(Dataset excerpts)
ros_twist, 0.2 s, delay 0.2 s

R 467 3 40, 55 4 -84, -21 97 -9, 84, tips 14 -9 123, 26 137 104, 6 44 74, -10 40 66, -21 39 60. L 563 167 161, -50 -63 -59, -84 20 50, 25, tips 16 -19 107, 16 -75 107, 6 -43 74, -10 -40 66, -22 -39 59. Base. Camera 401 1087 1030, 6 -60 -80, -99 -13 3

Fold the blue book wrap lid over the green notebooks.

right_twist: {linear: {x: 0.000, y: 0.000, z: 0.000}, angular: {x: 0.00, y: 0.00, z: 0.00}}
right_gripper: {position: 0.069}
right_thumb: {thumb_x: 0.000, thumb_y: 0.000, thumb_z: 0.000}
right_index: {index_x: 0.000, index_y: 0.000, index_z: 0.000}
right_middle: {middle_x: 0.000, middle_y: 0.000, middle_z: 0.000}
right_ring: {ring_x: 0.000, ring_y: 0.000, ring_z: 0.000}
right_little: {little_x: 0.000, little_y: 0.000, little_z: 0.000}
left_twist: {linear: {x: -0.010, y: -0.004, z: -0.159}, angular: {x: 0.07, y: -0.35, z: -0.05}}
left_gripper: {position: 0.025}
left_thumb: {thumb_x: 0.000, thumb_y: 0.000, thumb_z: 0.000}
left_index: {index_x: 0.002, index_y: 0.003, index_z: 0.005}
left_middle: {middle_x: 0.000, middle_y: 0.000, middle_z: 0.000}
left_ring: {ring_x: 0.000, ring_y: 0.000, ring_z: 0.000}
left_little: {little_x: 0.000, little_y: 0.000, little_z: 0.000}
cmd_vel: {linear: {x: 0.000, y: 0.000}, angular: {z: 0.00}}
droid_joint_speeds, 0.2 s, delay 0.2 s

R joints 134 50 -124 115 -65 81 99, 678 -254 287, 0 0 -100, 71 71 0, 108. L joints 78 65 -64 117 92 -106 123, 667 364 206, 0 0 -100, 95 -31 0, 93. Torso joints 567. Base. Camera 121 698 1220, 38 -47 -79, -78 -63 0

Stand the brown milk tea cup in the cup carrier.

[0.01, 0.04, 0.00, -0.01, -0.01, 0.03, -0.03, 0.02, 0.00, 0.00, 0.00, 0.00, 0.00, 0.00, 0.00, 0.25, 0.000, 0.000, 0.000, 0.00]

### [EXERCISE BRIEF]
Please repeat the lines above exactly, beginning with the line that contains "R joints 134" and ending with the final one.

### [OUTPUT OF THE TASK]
R joints 134 50 -124 115 -65 81 99, 678 -254 287, 0 0 -100, 71 71 0, 108. L joints 78 65 -64 117 92 -106 123, 667 364 206, 0 0 -100, 95 -31 0, 93. Torso joints 567. Base. Camera 121 698 1220, 38 -47 -79, -78 -63 0

Stand the brown milk tea cup in the cup carrier.

[0.01, 0.04, 0.00, -0.01, -0.01, 0.03, -0.03, 0.02, 0.00, 0.00, 0.00, 0.00, 0.00, 0.00, 0.00, 0.25, 0.000, 0.000, 0.000, 0.00]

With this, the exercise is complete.